Asus ROG gets ready for Tarius with Horizon OS
Meta’s opening of Horizon OS to partners is beginning to pay dividends. The Asus ROG Tarius, a gaming-first headset, marks the beginning of that journey for third-party devices plugging into Meta’s app ecosystem. Leaks have suggested eye and face tracking, along with a premium display stack (be that micro‑OLED or QD-LEDs with local dimming). If true, ROG could cater for higher-end visuals while Meta’s own Quest line targets mainstream price points. This was the console/PC divide, but for XR.
AI is the connective tissue linking devices and apps
That all depends on AI that’s fast and context-aware.
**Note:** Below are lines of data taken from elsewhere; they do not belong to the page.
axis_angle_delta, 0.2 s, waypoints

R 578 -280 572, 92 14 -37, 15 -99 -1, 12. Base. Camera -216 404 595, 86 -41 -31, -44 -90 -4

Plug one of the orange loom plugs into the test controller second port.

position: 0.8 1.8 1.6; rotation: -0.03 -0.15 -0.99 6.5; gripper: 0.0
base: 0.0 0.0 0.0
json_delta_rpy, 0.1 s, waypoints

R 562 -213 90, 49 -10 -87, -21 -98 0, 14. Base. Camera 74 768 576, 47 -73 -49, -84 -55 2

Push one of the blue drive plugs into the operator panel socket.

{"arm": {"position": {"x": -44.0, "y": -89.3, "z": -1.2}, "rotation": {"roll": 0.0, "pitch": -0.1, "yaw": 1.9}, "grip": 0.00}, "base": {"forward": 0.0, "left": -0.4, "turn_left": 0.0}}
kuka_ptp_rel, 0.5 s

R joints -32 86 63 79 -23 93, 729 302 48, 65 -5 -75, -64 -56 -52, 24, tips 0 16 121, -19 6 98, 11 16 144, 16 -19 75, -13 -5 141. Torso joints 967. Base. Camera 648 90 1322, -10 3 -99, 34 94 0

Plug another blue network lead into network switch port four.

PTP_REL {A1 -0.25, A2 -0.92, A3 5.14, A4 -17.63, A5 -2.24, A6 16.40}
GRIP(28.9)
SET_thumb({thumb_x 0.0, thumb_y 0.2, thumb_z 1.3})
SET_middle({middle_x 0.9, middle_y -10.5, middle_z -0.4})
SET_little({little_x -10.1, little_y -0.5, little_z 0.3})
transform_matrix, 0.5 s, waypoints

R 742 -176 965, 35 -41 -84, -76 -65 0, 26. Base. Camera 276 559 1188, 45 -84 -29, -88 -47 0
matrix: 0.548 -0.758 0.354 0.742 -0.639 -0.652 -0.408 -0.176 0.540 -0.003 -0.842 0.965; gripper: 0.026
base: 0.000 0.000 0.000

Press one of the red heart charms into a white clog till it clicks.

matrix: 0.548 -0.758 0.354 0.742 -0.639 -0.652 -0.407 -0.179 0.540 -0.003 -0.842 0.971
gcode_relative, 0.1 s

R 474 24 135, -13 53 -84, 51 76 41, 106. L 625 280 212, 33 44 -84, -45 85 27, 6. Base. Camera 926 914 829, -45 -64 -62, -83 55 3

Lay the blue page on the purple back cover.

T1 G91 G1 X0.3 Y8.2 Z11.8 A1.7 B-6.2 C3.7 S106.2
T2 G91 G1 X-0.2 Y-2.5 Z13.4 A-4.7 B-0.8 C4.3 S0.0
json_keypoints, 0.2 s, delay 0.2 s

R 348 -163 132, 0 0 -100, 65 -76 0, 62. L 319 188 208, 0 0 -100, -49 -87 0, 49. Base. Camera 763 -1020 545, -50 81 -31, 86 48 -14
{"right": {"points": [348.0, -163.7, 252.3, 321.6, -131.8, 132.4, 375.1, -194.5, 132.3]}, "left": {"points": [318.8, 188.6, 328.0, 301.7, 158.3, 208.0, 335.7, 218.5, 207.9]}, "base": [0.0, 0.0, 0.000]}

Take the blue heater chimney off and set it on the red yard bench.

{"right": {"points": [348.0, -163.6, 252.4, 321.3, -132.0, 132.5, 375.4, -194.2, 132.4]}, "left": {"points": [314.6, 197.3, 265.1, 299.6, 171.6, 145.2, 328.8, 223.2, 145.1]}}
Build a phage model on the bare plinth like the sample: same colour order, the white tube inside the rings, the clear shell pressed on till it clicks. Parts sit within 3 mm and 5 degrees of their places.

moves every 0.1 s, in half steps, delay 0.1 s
Meta has been passing Llama models through glasses for multimodal understanding—see what you’re seeing, translate speech on the fly, summarize a notification. Anticipate greater on-device inference for privacy and latency, with big workloads pushed to the cloud. IDC still forecasts strong multi-year growth for AR/VR as utility increases; the question is whether AI can surface appropriate micro-interactions at precisely the right time.
What’s important now: comfort, heat and apps
Three filters will decide winners. First, comfort: It’s a balance of weight distribution and temple pressure that decides whether glasses last from commute to couch. Secondly, thermals; waveguides and processors generate heat — passive cooling and intelligent power management are do or die. Third, software: a bare minimum of everyday apps is better than a crowded launcher. All that spec-sheet sprinting also matters less than prescription support, water resistance and frictionless pairing.
Bottom line: Meta is betting big on glasses-first computing
Meta is taking smart glasses from the novelty phase into necessity — casual capture with Ray-Ban 2, glanceable HUD with Ray-Ban Display and full on-lens utility with Hypernova—all knitted together by the Ceres wristband. Throw in a gaming push from Asus ROG on Horizon OS and the ecosystem picture clarifies. If ambition meets execution, the next wave of computing won’t live in your pocket or on your desk. It will rest on your nose — and listen to your fingers.